Comme la misère sur le dos du pauvre monde | VIVA MÉDIA Skip to main content

Après des années de vaches maigres, je peux enfin dire que je gagne bien ma vie. Je l’ai compris le jour où j’ai réalisé que je ne survivais plus de paie en paie. Le matin à mon réveil, je n’ouvre plus mon compte bancaire pour refaire inlassablement les mêmes calculs comme si durant la nuit étaient apparus quelques miraculeux sous.

À l’épicerie, je peux enfin ajouter des denrées à mon panier sans me soumettre à une gymnastique mentale dans laquelle le prix de chaque article est calculé en espérant ne pas vivre l’humiliation de devoir abandonner quelques trucs à la caisse.

Depuis quelques années, je peux enfin respirer.

Malgré tout, il y a toujours une épée de Damoclès au-dessus de ma tête. Je sais que la misère n’est jamais loin. Elle est toujours là, tout près guettant le moindre faux pas pour s’accrocher sur le dos du pauvre monde. Elle est si sournoise la misère. Elle attend dans l’ombre du bonheur, prête à surgir sans avertissement.

J’ai appris avec le temps à berner la misère. Je suis devenue une experte pour la déjouer, pour l’éviter. Elle est là, dans chaque rangée à l’épicerie, dans chaque imprévu, dans chacune des augmentations encaissées. Elle me nargue, je valse avec elle, j’ai le contrôle.

Ça va, je gagne bien ma vie.

Pourtant, elle ne quitte pas mes pensées. Elle est là, partout autour de moi. Elle est dans les yeux de la mère de famille que je croise dans l’allée des pains. Elle est dans le cœur de cette mère qui devant les couches à la pharmacie espère qu’une boîte suffira jusqu’à sa prochaine paie. Elle est sur les réseaux sociaux, dans les nombreuses publications demandant une aide alimentaire. Elle flotte dans le silence de ceux qui n’osent pas demander de l’aide.

Elle est partout, la misère.

Pas une seule journée ne s’éteint sans que je pense à tous ceux qui travaillent à la sueur de leur front pour un salaire qui ne permet pas d’accuser les augmentations qui fusent de partout.

Parviendront-ils encore longtemps à garder la tête hors de l’eau? Combien de temps, devront-ils calculer cent fois plutôt la monnaie au fond de leur poche?

Devoir choisir entre un pain ou du lait quelle tristesse lorsqu’on y pense!

Je gagne bien ma vie. Sur cette échelle sur laquelle on évalue sans nuance la classe sociale des gens, je suis dans la moyenne. Les temps difficiles ne m’épargnent pas, mais je ne suis pas sans ressource contrairement à trop de gens.

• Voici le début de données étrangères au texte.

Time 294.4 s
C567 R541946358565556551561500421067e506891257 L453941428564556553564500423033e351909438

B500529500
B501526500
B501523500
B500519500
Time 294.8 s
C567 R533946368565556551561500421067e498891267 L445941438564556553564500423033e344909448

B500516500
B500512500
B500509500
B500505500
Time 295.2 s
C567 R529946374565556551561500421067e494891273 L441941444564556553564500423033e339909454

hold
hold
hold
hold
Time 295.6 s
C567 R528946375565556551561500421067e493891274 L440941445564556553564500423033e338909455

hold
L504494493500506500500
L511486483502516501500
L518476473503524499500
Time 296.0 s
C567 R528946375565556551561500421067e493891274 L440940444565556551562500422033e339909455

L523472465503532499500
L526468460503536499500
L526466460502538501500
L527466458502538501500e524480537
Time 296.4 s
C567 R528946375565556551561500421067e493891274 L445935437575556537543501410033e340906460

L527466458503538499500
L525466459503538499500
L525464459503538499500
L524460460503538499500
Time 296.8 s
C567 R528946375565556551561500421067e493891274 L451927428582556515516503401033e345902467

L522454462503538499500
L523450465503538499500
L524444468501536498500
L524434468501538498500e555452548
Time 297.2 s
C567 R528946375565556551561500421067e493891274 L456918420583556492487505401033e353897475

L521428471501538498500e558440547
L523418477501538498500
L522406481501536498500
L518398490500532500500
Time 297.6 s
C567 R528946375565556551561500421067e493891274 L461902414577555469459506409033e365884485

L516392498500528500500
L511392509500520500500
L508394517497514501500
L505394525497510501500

Au fait mère monoparentale, comment vas-tu? Manges-tu à ta faim ou te nourris-tu de tes larmes salées pour que tes enfants aient le ventre plein? Et toi, père de famille, qui soupires le matin seul dans ta voiture comment apprivoises-tu les fins de mois? Tu tiens le coup? Et, vous belle dame, qui avez jadis cuisiné pour de grandes tablées, vieillissez-vous en douceur ? Humez-vous encore la bonne odeur de tarte aux pommes qui cuit dans votre four ou est-ce devenu un vague souvenir?

Nous tiendrons le coup comme nous l’avons toujours fait. Nous serons ingénieux, créatifs et solidaires comme nous l’avons toujours été. Nous sommes forts et résilients. Nous sommes d’excellents danseurs et nous valserons avec la misère jusqu’à ne plus sentir nos pieds.